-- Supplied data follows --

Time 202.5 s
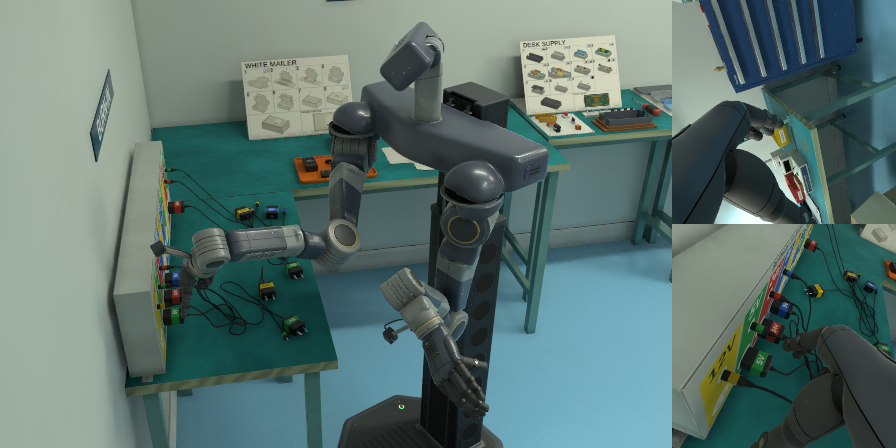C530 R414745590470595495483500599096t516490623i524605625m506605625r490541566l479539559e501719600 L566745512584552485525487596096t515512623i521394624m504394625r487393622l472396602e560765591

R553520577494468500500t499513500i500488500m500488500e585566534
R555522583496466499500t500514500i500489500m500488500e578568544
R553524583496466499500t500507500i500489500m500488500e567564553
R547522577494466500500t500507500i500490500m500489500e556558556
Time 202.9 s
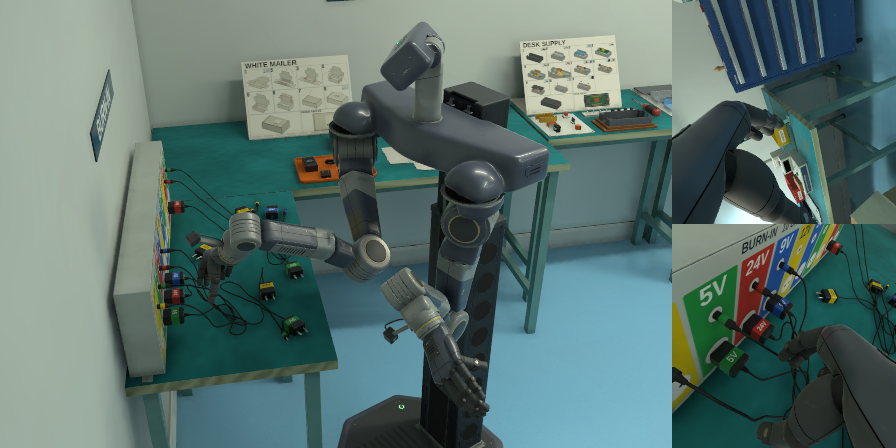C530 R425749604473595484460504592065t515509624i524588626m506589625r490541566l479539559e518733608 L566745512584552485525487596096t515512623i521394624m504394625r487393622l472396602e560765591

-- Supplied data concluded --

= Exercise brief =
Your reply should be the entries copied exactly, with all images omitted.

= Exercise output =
Time 202.5 s
C530 R414745590470595495483500599096t516490623i524605625m506605625r490541566l479539559e501719600 L566745512584552485525487596096t515512623i521394624m504394625r487393622l472396602e560765591

R553520577494468500500t499513500i500488500m500488500e585566534
R555522583496466499500t500514500i500489500m500488500e578568544
R553524583496466499500t500507500i500489500m500488500e567564553
R547522577494466500500t500507500i500490500m500489500e556558556
Time 202.9 s
C530 R425749604473595484460504592065t515509624i524588626m506589625r490541566l479539559e518733608 L566745512584552485525487596096t515512623i521394624m504394625r487393622l472396602e560765591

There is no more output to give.